Work-from-home mandates necessitated by the COVID-19 pandemic turned most enterprises into distributed and cloud-dependent companies. While creating some surprising opportunities, digital-first work simultaneously raised new security concerns.
“The future of work has forever changed,” said Aparna Bawa, chief operating officer at Zoom during VMworld 2020. “But in many ways, it is positive. … It has shown even the most conservative of companies how a service like ours provides an immense amount of flexibility for employees, but also makes them very productive.”
The global shift to remote work changed the data center, as well. “Our customers tell us they've increased their cloud usage by 80% in the last several months,” said VMware COO Sanjay Poonen. This shift increased security concerns, too.
According to Poonen, the three pillars of the “new normal” are:
- Distributed workforces.
- Private and public clouds.
- Analytics to monitor and understand cloud and mobile device usage.

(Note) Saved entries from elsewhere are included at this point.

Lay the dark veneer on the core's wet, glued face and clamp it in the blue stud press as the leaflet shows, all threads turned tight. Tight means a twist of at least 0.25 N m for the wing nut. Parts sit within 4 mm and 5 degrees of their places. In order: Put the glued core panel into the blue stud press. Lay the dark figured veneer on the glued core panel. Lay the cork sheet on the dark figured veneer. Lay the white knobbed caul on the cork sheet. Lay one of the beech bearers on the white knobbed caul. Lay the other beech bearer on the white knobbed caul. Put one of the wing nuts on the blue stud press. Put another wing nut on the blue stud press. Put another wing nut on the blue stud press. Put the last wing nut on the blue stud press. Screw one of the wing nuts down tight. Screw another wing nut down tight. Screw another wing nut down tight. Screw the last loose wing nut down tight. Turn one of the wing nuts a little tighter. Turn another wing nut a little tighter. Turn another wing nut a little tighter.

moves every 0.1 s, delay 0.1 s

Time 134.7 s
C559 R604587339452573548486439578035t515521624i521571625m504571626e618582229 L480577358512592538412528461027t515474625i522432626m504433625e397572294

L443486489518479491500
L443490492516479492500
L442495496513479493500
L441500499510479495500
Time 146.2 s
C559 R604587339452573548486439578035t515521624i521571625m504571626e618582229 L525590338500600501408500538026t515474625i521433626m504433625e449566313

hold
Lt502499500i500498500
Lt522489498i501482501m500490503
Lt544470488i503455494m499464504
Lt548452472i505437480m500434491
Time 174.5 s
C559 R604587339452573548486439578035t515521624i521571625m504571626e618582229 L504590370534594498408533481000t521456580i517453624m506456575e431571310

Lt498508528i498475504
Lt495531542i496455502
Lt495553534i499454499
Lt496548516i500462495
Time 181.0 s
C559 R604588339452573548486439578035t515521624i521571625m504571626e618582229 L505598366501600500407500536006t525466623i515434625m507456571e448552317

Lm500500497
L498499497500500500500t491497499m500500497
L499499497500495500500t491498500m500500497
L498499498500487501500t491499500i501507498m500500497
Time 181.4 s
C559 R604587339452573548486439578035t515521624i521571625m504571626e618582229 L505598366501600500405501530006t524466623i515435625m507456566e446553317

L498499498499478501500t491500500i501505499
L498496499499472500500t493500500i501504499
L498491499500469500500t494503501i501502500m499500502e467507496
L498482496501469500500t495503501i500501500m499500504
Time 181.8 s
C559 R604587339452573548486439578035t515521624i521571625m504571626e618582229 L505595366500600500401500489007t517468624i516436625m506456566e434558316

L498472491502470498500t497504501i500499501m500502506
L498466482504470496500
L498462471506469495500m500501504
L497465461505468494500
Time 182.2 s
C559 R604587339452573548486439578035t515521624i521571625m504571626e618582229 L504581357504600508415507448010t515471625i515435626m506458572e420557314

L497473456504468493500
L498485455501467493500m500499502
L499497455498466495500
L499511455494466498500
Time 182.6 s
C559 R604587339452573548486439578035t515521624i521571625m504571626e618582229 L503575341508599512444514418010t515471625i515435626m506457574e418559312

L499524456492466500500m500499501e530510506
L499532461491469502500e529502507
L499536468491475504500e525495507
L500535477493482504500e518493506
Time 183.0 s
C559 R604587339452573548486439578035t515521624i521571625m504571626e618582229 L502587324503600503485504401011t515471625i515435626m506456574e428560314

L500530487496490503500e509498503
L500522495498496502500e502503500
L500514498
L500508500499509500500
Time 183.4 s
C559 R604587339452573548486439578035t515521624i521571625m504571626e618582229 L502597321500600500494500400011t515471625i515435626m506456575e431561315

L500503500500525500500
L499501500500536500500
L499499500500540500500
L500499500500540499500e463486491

“And it's very important that security is layered nicely into each of these in a very intrinsic fashion to protect all the data,” he said.
Traditional Security Is Broken
Most of today’s security offerings bolt onto existing systems, creating not only integration challenges but also new seams for intruders. Intrinsic security, however, builds security into infrastructure and turns points of vulnerability into points of security control. This approach enables enterprises to get insights across any app, any cloud, and any device.
“VMware took an approach to say, ‘How do we layer security into the heart of the infrastructure?” explained Poonen. “Many people have heard us say, ‘Any cloud, any app, any device.’ And we got there through intrinsic security.”
Zoom Depends on VMware for Secure Distributed Operations in the Cloud
In December 2019, Zoom averaged 10 million daily meeting participants. At the height of global shelter-in-place orders, however, usage spiked dramatically. In April 2020, Bawa said Zoom logged an average of 300 million daily meeting participants. What enabled Zoom to support this sudden three-fold increase in demand? An infrastructure capable of immense scalability and intrinsic security, she said.
Zoom recently completed a 90-day study around security. It also set up a chief information security officer (CISO) council with 36 CISOs from leading customers (including VMware) in different vertical industries. “Privacy is number one at our core, and we care about customer feedback and so a lot of the features that we've put out have been a result of in-depth conversations,” said Bawa.
The phrase “consumer-simple, enterprise-secure” is VMware’s foundational vision for its innovation engine. “Usually the consumer companies get simplicity right, but can break on security,” explained Poonen. “And enterprises get security, but then make it too complex.”
Bawa said that VMware Workspace One is that rare product: a robustly secure, but easy-to-use solution that Zoom depends on in the new normal.
“At the very basic level, Workspace One allows us to exist and thrive in a pandemic environment when we have employees all over the world,” Bawa said. “Our IT department is able to automate software updates to our own Zoomies internally. And we've been able to secure the employee workspace, including all apps and all endpoints. It ultimately makes our employees more flexible and makes the integration of all of their endpoints and apps more secure for us.”